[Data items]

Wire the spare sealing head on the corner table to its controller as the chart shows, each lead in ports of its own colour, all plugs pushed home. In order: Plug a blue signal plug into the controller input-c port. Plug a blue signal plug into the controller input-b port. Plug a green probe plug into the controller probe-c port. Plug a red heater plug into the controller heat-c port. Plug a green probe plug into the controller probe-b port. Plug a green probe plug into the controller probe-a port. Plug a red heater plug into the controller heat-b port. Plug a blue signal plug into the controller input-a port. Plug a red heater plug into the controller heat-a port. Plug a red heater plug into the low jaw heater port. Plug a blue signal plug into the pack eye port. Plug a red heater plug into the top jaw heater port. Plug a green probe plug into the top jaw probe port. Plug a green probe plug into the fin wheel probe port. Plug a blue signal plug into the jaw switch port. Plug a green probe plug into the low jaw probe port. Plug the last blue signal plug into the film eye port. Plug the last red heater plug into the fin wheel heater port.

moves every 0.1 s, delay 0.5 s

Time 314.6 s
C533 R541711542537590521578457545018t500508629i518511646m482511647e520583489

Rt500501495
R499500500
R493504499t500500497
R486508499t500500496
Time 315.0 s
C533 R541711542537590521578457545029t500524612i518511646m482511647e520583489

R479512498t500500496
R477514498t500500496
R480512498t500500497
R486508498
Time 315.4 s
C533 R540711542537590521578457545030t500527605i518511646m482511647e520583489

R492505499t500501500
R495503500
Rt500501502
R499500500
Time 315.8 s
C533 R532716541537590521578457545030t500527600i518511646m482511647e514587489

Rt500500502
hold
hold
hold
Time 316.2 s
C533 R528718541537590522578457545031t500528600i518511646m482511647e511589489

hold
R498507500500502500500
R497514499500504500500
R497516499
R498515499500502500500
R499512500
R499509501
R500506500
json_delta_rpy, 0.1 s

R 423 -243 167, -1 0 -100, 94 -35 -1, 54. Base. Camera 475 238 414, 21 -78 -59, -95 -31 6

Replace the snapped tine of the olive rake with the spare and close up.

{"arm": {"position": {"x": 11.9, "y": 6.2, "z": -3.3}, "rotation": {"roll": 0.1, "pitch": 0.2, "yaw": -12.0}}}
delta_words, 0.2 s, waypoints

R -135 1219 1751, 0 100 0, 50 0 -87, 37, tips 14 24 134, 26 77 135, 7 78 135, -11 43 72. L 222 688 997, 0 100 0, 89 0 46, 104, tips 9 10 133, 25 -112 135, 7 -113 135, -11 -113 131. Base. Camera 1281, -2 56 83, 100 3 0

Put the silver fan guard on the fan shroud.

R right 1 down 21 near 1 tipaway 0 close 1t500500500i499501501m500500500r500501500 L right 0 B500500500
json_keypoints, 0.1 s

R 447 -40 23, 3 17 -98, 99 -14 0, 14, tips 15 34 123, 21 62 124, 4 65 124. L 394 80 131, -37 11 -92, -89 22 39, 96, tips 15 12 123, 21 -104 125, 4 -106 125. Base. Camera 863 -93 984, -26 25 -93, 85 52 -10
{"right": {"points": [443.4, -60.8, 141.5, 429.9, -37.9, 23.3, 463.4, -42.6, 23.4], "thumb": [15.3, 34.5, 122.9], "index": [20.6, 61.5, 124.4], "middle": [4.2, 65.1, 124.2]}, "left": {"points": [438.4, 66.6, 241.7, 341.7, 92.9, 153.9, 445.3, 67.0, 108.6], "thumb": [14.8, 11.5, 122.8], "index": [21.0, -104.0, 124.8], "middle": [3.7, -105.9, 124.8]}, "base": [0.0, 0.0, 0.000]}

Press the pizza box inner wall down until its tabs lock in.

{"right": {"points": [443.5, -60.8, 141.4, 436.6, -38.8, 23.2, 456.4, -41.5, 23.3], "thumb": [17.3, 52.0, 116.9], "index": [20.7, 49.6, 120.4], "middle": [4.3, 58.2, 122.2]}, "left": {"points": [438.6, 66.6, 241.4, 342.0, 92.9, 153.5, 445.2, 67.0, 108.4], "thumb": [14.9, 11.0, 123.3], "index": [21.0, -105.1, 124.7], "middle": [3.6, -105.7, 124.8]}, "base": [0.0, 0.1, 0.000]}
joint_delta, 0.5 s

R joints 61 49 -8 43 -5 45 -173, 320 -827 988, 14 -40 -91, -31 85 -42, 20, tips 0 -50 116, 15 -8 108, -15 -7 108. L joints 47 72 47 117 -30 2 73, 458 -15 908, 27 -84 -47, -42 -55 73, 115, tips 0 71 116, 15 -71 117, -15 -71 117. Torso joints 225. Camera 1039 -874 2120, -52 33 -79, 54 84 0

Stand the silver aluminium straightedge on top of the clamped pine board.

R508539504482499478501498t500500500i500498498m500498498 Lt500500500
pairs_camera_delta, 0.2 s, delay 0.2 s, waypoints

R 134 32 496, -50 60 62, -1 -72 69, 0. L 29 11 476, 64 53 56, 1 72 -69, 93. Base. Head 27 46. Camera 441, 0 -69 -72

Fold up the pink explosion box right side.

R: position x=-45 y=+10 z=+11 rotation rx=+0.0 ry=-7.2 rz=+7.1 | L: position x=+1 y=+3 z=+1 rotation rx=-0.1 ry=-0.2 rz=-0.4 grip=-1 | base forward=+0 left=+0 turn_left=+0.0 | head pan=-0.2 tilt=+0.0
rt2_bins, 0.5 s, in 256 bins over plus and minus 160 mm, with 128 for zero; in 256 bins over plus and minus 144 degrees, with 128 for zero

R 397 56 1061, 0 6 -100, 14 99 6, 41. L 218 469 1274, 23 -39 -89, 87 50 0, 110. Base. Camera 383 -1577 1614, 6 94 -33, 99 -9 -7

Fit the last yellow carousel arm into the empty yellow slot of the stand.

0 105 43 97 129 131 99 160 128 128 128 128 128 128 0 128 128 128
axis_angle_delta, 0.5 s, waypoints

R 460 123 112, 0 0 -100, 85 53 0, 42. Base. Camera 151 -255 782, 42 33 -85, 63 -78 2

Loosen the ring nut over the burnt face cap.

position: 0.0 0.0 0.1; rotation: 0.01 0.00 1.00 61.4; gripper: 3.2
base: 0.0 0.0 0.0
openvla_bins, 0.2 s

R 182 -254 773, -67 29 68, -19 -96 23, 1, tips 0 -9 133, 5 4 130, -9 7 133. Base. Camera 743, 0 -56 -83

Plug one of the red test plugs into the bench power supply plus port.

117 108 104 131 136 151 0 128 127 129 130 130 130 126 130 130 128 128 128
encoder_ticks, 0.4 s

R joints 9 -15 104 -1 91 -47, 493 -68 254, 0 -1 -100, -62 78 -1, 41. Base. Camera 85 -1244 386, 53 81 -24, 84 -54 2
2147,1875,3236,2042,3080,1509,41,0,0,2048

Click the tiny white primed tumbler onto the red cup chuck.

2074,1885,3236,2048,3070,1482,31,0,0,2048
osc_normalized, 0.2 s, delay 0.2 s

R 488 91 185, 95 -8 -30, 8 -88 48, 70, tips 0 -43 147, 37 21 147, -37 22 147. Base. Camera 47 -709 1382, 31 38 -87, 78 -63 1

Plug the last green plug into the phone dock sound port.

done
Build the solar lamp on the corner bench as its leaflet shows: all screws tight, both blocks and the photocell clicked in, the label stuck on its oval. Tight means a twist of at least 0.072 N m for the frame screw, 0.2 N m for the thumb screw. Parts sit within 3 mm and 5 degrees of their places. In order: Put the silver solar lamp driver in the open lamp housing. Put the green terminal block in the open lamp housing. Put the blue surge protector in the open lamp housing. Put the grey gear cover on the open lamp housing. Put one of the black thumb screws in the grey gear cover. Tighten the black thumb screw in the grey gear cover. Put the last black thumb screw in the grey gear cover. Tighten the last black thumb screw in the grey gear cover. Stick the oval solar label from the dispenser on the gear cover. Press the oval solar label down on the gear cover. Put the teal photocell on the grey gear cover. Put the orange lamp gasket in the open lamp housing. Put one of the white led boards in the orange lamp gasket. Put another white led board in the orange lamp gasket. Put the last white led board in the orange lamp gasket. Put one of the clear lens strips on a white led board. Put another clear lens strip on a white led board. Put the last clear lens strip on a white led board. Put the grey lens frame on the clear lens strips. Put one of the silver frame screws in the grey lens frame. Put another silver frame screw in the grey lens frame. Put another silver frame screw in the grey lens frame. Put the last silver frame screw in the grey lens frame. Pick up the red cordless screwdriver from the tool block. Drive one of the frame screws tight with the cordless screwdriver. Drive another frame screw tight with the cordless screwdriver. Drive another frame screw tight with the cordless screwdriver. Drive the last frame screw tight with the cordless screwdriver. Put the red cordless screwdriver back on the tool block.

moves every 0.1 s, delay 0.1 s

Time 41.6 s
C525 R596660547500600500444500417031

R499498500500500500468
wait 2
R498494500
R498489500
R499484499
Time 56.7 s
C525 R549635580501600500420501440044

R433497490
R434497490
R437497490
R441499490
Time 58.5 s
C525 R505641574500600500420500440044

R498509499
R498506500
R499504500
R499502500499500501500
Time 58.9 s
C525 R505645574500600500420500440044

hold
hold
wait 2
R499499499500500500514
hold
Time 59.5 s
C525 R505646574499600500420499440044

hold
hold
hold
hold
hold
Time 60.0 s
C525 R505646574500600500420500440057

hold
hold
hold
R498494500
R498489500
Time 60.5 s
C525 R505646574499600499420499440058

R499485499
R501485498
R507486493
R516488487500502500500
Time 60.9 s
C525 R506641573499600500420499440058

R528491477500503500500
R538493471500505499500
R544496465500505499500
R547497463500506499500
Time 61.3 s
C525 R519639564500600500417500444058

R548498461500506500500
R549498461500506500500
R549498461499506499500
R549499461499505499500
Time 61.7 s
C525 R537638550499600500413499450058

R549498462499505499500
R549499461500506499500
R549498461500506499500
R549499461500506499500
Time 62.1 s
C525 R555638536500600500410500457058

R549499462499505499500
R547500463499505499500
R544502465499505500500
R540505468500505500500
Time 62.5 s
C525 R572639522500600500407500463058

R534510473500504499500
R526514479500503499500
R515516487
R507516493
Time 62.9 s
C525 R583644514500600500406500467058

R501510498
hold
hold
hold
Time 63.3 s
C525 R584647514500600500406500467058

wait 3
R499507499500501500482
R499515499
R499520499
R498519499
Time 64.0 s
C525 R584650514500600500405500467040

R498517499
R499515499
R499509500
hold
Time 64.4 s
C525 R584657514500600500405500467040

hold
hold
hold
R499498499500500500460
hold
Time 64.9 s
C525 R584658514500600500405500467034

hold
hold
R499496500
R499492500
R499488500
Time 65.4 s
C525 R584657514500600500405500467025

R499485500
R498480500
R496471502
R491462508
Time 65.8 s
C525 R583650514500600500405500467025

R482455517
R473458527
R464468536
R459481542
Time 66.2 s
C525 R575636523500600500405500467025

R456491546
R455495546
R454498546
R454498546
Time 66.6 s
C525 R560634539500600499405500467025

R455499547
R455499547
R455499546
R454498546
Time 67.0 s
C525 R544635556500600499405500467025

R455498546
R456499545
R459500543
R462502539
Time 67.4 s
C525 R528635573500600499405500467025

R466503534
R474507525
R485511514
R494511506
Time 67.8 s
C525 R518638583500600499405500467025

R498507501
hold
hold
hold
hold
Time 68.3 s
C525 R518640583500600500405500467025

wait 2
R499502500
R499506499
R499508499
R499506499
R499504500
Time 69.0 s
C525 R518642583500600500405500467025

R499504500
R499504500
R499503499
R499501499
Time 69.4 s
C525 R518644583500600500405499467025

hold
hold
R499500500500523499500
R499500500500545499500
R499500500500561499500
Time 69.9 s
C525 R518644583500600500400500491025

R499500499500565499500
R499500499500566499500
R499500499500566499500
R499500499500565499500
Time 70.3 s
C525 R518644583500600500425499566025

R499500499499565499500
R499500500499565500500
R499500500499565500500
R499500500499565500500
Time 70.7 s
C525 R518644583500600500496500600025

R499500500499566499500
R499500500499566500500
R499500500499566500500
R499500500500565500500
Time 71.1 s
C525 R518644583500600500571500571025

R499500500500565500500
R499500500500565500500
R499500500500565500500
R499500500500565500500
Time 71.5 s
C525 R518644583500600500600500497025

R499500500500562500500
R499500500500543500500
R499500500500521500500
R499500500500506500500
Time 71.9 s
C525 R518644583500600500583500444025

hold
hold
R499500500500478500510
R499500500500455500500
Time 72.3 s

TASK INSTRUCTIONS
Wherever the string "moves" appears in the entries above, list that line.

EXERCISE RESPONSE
moves every 0.1 s, delay 0.5 s
moves every 0.1 s, delay 0.1 s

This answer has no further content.